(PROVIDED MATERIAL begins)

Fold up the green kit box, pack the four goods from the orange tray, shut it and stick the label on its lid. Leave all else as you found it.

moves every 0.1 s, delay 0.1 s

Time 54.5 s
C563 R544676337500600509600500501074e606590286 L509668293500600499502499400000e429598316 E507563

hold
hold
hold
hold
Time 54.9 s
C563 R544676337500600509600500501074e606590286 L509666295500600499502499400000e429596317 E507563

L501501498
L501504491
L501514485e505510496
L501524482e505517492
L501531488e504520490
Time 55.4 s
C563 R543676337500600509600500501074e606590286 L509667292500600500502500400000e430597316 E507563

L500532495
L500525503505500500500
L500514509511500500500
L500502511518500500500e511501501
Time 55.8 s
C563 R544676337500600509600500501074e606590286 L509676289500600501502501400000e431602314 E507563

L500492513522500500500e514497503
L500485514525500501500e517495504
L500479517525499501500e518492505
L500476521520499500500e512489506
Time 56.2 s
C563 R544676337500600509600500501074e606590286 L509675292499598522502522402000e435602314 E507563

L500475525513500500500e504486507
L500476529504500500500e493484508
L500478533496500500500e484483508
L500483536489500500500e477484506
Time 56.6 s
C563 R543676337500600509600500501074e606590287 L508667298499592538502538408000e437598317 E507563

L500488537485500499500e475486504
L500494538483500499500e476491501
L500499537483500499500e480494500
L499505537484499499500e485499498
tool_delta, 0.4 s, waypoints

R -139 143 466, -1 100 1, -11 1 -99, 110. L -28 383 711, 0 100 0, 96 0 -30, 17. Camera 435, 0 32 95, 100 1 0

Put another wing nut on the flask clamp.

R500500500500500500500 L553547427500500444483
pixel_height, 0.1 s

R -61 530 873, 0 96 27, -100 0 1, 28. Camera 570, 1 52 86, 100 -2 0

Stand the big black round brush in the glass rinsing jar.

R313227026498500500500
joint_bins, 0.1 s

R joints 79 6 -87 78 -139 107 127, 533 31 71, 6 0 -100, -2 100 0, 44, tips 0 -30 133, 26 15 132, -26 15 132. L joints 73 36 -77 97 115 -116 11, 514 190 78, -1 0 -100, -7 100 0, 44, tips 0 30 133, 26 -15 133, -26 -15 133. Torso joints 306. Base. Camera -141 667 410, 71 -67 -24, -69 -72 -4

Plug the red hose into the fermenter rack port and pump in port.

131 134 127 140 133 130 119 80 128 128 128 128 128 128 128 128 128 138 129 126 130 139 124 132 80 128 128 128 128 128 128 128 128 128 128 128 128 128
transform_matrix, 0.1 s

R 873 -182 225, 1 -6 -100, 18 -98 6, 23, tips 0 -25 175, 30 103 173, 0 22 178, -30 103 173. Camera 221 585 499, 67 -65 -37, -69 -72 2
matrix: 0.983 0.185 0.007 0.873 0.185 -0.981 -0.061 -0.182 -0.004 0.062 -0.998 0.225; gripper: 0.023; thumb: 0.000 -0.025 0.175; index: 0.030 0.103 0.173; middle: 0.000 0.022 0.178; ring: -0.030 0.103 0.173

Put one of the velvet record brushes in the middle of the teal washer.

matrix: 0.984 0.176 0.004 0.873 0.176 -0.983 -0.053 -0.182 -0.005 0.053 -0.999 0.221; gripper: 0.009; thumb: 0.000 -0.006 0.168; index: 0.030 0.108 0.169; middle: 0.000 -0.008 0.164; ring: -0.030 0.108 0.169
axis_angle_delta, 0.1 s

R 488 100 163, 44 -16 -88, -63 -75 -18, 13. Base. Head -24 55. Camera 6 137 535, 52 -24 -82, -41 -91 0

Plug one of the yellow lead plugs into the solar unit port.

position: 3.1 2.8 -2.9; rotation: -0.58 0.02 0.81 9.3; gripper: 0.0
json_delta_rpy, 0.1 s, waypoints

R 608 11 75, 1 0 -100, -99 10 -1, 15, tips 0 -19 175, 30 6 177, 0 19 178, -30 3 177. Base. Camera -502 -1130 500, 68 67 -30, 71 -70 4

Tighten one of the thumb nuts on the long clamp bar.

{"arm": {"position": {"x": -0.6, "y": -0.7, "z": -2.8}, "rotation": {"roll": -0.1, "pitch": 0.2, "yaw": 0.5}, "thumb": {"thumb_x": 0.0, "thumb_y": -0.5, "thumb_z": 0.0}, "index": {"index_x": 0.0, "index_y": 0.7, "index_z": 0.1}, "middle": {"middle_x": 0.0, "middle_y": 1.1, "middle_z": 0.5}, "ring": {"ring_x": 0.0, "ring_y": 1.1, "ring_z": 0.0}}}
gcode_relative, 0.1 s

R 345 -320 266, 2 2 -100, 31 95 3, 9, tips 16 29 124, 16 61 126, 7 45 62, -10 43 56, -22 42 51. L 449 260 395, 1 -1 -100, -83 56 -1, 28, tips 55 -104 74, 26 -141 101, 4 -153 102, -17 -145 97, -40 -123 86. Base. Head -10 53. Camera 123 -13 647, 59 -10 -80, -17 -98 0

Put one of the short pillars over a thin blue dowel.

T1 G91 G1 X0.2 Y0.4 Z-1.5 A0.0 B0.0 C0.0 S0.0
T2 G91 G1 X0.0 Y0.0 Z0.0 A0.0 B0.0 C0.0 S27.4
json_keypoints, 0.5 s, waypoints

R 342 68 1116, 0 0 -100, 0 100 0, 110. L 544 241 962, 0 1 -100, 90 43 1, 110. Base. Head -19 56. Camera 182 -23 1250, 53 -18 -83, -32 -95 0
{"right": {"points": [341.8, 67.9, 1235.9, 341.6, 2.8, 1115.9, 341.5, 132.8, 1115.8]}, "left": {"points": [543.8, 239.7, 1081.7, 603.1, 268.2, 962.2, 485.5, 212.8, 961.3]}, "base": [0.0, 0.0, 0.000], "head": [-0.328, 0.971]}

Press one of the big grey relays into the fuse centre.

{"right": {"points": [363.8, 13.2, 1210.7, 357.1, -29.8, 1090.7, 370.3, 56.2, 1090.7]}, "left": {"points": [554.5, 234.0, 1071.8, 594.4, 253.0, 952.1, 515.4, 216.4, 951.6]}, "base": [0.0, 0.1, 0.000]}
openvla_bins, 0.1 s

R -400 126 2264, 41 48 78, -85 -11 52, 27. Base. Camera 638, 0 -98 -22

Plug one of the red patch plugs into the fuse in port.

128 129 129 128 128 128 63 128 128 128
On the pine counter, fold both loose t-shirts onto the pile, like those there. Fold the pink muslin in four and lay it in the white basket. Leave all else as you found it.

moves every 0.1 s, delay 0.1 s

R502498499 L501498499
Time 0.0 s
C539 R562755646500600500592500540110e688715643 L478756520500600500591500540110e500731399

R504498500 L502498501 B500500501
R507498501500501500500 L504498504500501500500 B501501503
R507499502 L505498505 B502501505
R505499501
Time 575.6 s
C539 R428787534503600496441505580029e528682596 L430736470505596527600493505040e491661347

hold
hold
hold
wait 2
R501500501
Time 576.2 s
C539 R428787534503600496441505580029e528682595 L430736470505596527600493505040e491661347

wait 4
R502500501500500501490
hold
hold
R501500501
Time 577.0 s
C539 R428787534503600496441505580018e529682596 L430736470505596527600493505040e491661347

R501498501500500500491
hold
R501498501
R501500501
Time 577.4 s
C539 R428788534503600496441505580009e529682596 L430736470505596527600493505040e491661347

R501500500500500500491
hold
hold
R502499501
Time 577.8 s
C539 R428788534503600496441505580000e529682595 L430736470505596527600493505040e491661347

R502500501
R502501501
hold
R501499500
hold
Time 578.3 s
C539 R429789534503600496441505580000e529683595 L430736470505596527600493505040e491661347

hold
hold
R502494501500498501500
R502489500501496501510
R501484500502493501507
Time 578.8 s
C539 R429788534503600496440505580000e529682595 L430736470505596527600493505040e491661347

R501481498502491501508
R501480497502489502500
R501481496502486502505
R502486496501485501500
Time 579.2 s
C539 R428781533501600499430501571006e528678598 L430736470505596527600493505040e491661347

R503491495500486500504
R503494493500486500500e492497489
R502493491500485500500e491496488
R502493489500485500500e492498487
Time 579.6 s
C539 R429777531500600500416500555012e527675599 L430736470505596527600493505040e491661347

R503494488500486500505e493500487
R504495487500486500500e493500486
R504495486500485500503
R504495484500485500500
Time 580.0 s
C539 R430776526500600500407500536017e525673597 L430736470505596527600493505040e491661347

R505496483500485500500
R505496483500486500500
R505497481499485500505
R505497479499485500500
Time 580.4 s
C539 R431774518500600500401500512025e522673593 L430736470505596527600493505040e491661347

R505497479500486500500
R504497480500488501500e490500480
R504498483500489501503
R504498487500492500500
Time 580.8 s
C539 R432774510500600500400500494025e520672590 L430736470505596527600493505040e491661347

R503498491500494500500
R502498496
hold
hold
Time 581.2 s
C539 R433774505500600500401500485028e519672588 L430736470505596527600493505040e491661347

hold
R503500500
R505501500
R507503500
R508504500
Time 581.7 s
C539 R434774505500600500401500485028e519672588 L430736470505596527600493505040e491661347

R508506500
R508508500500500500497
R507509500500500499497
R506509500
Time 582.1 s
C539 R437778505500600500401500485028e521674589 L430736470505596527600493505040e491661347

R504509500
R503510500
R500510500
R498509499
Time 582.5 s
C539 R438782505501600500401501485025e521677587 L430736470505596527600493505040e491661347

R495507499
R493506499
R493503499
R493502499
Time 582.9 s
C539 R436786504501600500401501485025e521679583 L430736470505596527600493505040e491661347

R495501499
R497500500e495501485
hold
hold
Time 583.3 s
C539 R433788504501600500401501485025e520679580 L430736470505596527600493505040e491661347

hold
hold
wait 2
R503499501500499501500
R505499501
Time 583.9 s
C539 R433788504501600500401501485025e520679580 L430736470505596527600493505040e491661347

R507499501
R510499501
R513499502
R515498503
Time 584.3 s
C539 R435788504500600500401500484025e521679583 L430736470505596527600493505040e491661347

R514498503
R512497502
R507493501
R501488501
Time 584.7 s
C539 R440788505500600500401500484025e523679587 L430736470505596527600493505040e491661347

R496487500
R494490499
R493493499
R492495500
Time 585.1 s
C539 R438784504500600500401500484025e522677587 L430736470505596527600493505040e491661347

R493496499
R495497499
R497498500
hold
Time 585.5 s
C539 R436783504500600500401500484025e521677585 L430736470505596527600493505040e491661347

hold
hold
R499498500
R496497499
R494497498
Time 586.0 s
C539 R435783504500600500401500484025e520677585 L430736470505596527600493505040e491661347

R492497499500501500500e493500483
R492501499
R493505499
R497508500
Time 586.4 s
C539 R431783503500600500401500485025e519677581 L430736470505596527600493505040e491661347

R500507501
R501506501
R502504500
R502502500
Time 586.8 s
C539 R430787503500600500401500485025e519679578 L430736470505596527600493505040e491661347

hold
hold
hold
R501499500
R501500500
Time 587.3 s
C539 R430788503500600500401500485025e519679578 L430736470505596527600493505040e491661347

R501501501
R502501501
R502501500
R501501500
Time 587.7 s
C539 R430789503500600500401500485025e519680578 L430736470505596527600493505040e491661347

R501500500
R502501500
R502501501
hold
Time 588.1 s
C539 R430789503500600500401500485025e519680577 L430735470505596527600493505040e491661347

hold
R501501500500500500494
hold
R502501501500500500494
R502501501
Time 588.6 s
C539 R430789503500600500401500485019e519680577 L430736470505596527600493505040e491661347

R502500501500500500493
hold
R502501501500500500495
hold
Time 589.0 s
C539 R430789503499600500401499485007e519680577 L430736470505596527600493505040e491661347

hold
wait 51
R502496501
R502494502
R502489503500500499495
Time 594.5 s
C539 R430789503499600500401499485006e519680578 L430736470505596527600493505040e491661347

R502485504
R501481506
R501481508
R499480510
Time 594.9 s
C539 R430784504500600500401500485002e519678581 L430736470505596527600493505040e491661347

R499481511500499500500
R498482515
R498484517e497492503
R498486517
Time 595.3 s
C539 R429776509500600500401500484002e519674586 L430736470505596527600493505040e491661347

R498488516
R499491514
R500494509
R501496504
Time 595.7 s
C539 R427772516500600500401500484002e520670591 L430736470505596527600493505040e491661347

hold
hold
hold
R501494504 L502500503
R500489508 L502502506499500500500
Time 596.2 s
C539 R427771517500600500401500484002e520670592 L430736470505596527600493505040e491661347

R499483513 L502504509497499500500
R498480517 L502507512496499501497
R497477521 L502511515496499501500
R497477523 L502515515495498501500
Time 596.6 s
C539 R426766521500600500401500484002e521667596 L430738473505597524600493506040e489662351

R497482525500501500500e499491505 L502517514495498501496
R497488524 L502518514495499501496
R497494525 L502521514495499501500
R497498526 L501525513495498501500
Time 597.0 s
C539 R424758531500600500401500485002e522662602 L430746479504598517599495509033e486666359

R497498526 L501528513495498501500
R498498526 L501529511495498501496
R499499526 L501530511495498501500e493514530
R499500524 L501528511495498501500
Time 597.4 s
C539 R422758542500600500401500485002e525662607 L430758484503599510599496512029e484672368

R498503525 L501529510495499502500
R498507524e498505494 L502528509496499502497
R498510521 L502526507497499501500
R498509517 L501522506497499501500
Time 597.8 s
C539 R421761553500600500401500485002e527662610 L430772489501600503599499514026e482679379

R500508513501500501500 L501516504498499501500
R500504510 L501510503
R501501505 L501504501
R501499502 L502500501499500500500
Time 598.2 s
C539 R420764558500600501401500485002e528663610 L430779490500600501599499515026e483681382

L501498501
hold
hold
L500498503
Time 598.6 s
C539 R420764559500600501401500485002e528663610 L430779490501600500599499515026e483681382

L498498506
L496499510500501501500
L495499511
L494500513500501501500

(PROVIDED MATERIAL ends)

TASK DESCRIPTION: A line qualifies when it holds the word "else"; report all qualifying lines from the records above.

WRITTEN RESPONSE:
Fold up the green kit box, pack the four goods from the orange tray, shut it and stick the label on its lid. Leave all else as you found it.
On the pine counter, fold both loose t-shirts onto the pile, like those there. Fold the pink muslin in four and lay it in the white basket. Leave all else as you found it.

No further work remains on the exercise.